Tuesday, December 14, 2010

Handling Notes

Getting notes on your work is a big part of the job of a screenwriter. You'll be collaborating (you hope!) with producers, directors, and actors in the future. How you handle notes as an amateur, reflects the professionalism and devotion to the craft you have at this level. If you can't handle them now, you won't handle them later and you'll blow opportunities or have a short lived career.

Amazon Studios and other peer review sites provide the opportunity to get feedback from fellow aspiring writers. The are several pro writers on the boards as well making themselves available for notes. So what do you do with the notes once received? After having spent the last couple of years on peer review sites and working with professional readers I can give you what I do:

1. Have the right attitude reading the notes. Don't be super defensive. Don't argue with the note giver on every point, especially if it's a freebie. Read the notes and set them aside.

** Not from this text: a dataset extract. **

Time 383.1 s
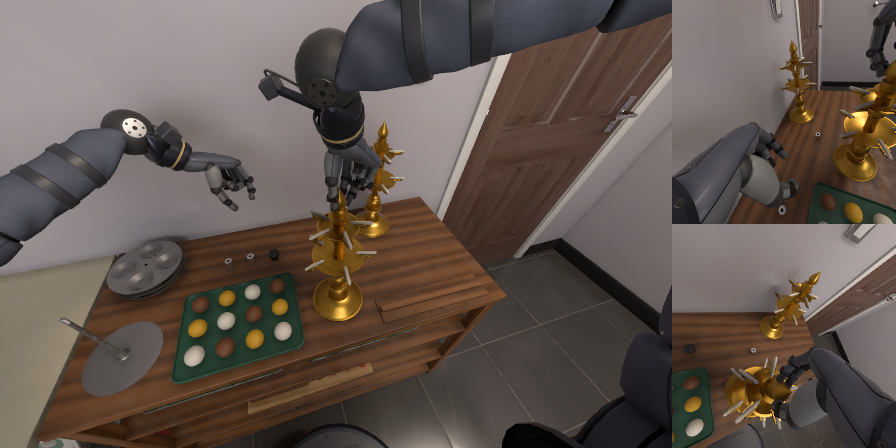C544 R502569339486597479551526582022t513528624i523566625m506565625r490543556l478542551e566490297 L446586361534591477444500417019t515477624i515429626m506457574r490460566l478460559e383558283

2. Get several viewpoints on your script from trusted sources. There are some people who "get it" when it comes to your writing. You want those that appreciate what you do well (yes, some encouragement is good for us all) but also are able to pinpoint weaknesses. Usually this takes getting multiple takes. This will also let you know if a problem area consistently raises red flags for readers. If 4/4 readers have the same reaction, rethink your position.

3. Do the 'Quick fixes' first -- typos. Easy to repair errors or dialogue issues (joke that falls flat or on the nose.

4. On the bigger notes (reworking a character, major plot revision, tone, etc.) make sure the notes is helping you do a better version of YOUR script. Many writers giving notes will pull you in a direction, "Well this is how I'd write the script." These notes can have you heading in directions that are inconsistent with the story you wanted to tell and your voice as a writer.

5. Don't get discouraged. There are many, many drafts on the road. The script is never done until the film is shot. Even then there are reshoots and the editor will shape the final product. You can write a draft trying a different approach and jettison it. You can ignore notes if you feel they detract from your story.

6. Often a note about something not working in act 3 is due to a problem in act 1 -- wasn't set up properly. Be careful of following "effect" notes and look for the root cause. Could be your protagonist or story setup is off early making the later payoff fall flat or off key.

7. Cut, cut, cut. Early drafts are overwritten. Cut scenes down to the essentials. Many writers say cutting the first and last lines in a scene is their first rewrite. Cut out opening chit chat and long dialogue down to size. Show, don't tell, if possible.

8. A table read with actors is a good way to check dialogue and see how your script goes over. Take copious notes.

9. Remember one reader's opinion is just one take on your script. Half the movies on RottenTomatoes are under 50% from critics and those are finished films. Not everyone is going to love your work.

10. Don't ignore format, typos, and other essentials. Sweat the small stuff. It's a sign of a professional.

Finally, rewriting is essential. Many writers avoid the rewriting process thinking, "They'll buy it and fix it" or "I'll fix it when they pay me" or "I'm off on the next script." The real magic happens during the rewrite.

Hemingway once said, "The first draft of anything is shit." True! Now, if you're 16th draft is shit... you might have problems.

Good luck! Keep at it! Feel free to add your thoughts on rewriting and your approach to the process.